9. Cybersecurity Testing
Deliverable: Cybersecurity Testing Documentation and Test Reports
You must attach documentation describing all cybersecurity testing performed along with the associated test reports. The eSTAR specifies that cybersecurity testing includes, but may not be limited to:
- Security Requirements Testing
- Threat Mitigation Testing
- Vulnerability Testing
- Penetration Testing
If security testing was performed by a third party, you must provide the original third-party test report along with your own assessment of any findings. If particular testing was not performed, you must provide a justification explaining why.
10. Cybersecurity Labeling
Deliverable: Cybersecurity Labeling / Security Guide
The eSTAR requires you to cite the specific attachment(s) and page number(s) where cybersecurity information is documented in your product labeling. This typically takes the form of a Security Guide or cybersecurity-specific labeling document that communicates to end users the security capabilities, configuration requirements, and recommended practices for the device.
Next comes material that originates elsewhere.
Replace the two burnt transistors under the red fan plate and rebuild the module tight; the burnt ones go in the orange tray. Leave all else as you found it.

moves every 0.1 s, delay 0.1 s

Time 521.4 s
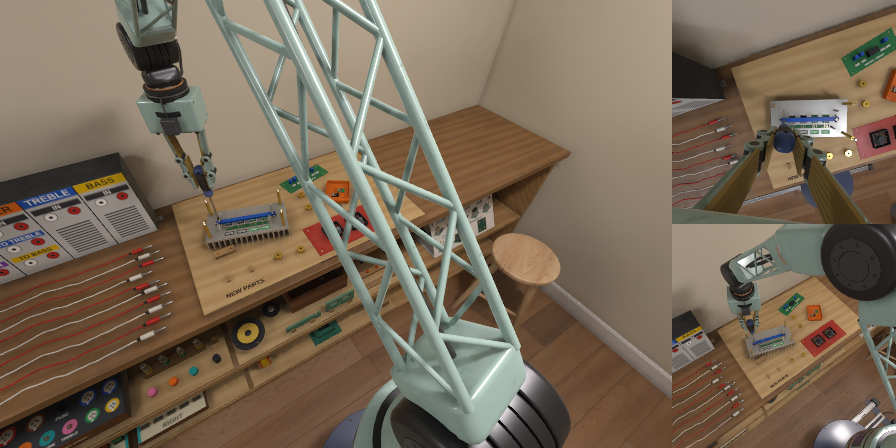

11. Cybersecurity Management Plan
Deliverable: Cybersecurity Management Plan
The Cybersecurity Management Plan is the postmarket-facing companion to all of the premarket documentation above. You must attach your plan and then cite specific page numbers where you address each of the following elements:
- Personnel responsible for cybersecurity
- Sources, methods, and frequency for monitoring and identifying vulnerabilities
- Process to identify and address vulnerabilities from the CISA Known Exploited Vulnerabilities Catalog
- Periodic security testing cadence
- Timeline to develop and release patches
- Update and patch deployment processes
- Patching capability, including the rate at which updates can be delivered to devices
- Coordinated vulnerability disclosure process
- How the manufacturer intends to communicate forthcoming remediations, patches, and updates to customers
- Description of and justification for timelines to make patches on a regular cycle and out of cycle
Why This Matters in 2026
Several factors make 2026 a pivotal year for cybersecurity premarket submissions. The QMSR, effective February 2026, harmonizes FDA’s quality system requirements with ISO 13485 and directly maps cybersecurity risk management into your quality management system. The FDA’s final guidance from June 2025 codified all of the expectations above and added Section VII specifically addressing Section 524B statutory requirements for cyber devices.
Submissions that fail to address these eSTAR cybersecurity sections completely and accurately face Technical Screening holds, Refuse to Accept decisions, or outright denial based solely on cybersecurity deficiencies. The days of treating cybersecurity documentation as an afterthought are over.
Getting Started
The scope of documentation required is substantial, but it is also well-defined. Manufacturers who build these deliverables into their design and development process from the earliest phases will find the eSTAR cybersecurity section far less daunting than those who try to retrofit documentation at the end.
Start by confirming whether your device meets the Section 524B definition of a “cyber device” (software-enabled, internet-connectable, and containing characteristics vulnerable to cybersecurity threats). Then map each of the 11 eSTAR attachment categories above to owners within your organization and begin building the documentation alongside your product development, not after it.